Amicale des Algériens en Europe (collection numérisée de périodiques)

1982-1985  

L'Amicale des Algériens éditait depuis 1962 une revue appellée L'Algérien en Europe. Lors de la X assemblée générale de l'association est décidée une refonte du journal, qui devient ainsi La Semaine de l'émigration. Le constat est que la situation a bien évolué depuis l'indépendance de l'Algérie, que vingt ans ont passé ainsi que les questions posées par l'émigration algérienne. Celle-ci est devenue beaucoup plus familliale, alors qu'elle était auparavant individuelle. De plus "Un régime de gauche arrive au pouvoir"[1].

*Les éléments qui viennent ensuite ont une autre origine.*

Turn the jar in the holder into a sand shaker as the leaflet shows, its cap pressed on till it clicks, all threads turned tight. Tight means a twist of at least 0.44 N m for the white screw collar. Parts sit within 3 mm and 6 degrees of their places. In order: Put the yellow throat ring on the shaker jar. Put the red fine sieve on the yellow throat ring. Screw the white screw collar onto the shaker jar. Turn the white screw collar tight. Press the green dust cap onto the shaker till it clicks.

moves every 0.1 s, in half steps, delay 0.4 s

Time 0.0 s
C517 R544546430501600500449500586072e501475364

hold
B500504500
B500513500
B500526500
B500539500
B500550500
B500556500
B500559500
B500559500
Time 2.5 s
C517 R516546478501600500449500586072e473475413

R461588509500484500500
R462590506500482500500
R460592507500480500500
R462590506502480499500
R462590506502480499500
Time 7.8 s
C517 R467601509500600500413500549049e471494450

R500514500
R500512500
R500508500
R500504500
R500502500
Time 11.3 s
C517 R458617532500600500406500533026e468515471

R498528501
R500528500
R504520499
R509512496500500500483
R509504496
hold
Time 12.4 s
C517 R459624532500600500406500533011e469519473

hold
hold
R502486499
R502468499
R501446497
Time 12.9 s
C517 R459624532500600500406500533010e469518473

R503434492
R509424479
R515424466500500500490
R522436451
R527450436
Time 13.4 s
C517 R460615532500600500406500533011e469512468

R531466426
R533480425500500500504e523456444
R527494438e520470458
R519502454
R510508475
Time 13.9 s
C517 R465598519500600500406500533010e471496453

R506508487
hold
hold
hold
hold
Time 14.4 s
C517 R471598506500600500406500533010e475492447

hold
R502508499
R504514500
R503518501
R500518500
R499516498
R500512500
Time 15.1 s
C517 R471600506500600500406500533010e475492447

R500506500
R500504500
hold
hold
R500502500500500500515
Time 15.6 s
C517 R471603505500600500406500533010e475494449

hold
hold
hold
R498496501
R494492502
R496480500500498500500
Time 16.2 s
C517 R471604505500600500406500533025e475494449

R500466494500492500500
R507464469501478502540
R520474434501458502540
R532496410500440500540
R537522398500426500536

Les nouveaux objectifs de la Semaine de l'émigration ont été de "sensibiliser [la] communauté aux problèmes de la réinsertion", "de donner "aux travailleurs immigrés une meilleure connaissance des conditions de la réinsertion"[2], et de "continuer la défense des droits des émigrés"[3].

[1], [2] et [3] : L'amicale des Algériens en Europe, La Semaine de l'émigration, n°1, p.3, 1982.

L'heure de vérité

1983-1995  

Magazine hebdomadaire d'actualités présenté par François-Henri de Virieu. Chaque semaine, il reçoit une ou deux personnalité(s) politique(s) qui est (sont) interrogée(s) par trois journalistes sur l'actualité politique. Autour de la thématique de l'immigration, on retrouve à plusieurs reprises Jean-Marie Le Pen, fondateur et président du Front national (sept fois), Charles Pasqua, ministre de l'Intérieur (six fois), Raymond Barre, économiste (trois fois). L'émission a reçu quelques personnalités étrangères ou qui ne font pas partie du personnel politique français comme le roi du Maroc Hassan II, en direct du palais royal de Rabat (1989), le chancelier allemand Helmut Kohl dans une émission délocalisée à Bonn ainsi que Sid Ahmed Ghozali, premier ministre d'Algérie (1991), Abdou Diouf, président du Sénégal et Rony Brauman, président de Médecins sans Frontières (1992), Edgar Morin, sociologue et l'abbé Pierre (1993), Henri d'Orléans, comte de Paris, prétendant au trône de France (1994).